Python 3.13+ introduced a new interactive REPL that doesn’t handle pasted multi-line input the same way as the classic one. This is mainly a Python extension issue, not something specific to Cursor.
As a workaround, you can set the PYTHON_BASIC_REPL=1 environment variable. This forces the classic REPL, which handles multi-line sends correctly. You can do this a couple of ways:
Add it to your shell profile (~/.bashrc, ~/.zshrc, etc.): export PYTHON_BASIC_REPL=1
Or add it to your Cursor settings via terminal.integrated.env.linux:
I’ve flagged this with the team. The Python extension should ideally handle this automatically, like VS Code has started doing, but for now this env var workaround should unblock you.
Hello Dean, I have already had it set in ~/bashrc (possibly that’s why VSCode works, I forget exactly, I know there’s been much back and for about this in various issues in vscode python github repo.
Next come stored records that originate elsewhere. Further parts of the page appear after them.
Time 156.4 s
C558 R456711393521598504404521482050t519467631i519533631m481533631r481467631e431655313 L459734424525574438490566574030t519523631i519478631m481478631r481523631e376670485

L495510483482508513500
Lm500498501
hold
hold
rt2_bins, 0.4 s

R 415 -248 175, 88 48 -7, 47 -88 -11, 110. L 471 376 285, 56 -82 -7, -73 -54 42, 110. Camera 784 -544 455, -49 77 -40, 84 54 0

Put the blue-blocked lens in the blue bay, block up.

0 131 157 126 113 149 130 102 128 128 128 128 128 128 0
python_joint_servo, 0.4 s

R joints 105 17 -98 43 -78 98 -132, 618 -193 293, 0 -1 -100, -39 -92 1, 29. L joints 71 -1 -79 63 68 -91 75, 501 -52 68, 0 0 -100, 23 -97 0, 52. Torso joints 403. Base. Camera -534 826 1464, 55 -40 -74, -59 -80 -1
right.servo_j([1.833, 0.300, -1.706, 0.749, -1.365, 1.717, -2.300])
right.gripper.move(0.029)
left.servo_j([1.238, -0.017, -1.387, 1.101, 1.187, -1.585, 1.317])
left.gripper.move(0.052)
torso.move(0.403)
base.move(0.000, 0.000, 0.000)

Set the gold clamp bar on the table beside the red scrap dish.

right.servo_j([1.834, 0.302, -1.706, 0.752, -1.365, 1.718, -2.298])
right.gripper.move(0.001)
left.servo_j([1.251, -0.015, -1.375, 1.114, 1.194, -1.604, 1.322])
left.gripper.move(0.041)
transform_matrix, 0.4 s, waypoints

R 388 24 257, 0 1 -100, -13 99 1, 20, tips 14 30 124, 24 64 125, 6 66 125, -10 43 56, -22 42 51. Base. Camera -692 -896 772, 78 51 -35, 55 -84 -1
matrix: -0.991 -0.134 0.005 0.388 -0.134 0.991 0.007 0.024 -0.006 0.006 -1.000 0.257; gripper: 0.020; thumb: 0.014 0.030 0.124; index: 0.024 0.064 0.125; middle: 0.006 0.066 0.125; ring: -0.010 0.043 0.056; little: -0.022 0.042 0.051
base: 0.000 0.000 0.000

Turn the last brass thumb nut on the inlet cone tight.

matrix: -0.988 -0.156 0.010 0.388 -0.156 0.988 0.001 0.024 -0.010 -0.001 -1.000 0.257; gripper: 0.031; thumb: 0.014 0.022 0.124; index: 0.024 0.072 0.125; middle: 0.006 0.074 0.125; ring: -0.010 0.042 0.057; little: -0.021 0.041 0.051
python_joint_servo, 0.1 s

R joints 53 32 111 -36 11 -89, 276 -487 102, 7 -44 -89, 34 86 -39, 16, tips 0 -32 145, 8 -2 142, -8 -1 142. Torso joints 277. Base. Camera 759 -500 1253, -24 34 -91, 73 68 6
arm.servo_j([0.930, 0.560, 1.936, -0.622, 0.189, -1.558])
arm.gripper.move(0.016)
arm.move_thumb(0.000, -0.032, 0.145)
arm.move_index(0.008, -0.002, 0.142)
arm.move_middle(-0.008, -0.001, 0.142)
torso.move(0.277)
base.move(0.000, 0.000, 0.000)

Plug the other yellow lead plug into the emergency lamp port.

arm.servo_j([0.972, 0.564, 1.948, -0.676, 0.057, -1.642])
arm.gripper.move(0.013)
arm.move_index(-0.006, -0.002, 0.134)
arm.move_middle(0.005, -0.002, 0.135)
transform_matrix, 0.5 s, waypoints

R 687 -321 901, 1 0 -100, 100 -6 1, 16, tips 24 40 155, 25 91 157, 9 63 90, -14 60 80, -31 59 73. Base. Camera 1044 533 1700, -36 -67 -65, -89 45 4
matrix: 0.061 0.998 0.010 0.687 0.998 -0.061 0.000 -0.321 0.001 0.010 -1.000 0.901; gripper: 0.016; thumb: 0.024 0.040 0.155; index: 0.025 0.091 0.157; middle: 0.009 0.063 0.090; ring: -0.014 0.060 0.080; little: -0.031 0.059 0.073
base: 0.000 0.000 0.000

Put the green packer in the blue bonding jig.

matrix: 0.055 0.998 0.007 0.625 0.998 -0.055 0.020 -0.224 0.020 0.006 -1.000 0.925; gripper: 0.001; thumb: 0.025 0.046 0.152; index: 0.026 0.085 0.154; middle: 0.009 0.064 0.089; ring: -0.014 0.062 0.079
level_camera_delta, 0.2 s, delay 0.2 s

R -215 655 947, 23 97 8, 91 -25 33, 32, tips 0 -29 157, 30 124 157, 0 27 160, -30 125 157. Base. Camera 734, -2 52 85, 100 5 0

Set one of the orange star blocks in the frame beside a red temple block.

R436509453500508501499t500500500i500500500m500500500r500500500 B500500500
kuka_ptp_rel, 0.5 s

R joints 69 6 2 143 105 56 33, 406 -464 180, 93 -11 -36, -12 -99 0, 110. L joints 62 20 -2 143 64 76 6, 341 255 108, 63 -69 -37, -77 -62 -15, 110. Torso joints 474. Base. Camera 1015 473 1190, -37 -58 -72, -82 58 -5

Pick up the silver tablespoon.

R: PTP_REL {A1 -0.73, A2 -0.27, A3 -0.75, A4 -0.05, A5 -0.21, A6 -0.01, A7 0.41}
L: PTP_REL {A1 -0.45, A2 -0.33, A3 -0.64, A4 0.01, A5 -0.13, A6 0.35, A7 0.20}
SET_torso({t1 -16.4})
Unfortunately, this has not resolved the issue, or at least not since I recently bumped to 3.14
I also just added it to user_settings.json
``"terminal.integrated.env.linux": {
"PYTHON_BASIC_REPL": "1"
}``
I tried this after restarting Cursor and still have the same issue with send line.
Some additional context, I think in the past these can be related:
Python.REPL: Send to Native REPL
Python.REPL: Enable REPLSMart Send
If PYTHON_BASIC_REPL=1 is set both in your bashrc and in Cursor settings, but it still doesn’t work, you need to make sure the variable is actually reaching the terminal session.
Can you check a couple of things:
Open the terminal in Cursor and run echo $PYTHON_BASIC_REPL. It should print 1. If it’s empty, the variable isn’t being passed through.
Also start Python and check from inside:
import os
print(os.environ.get("PYTHON_BASIC_REPL"))
Try launching Python with an inline env var to rule out an environment issue:
PYTHON_BASIC_REPL=1 python3.14
If Send Line works after that, it means the variable isn’t making it through Cursor settings.
What version of the Python extension are you using? (Extensions sidebar → Python → version). Cursor uses its own fork (Anysphere Python), so it might not handle PYTHON_BASIC_REPL correctly for 3.14 yet.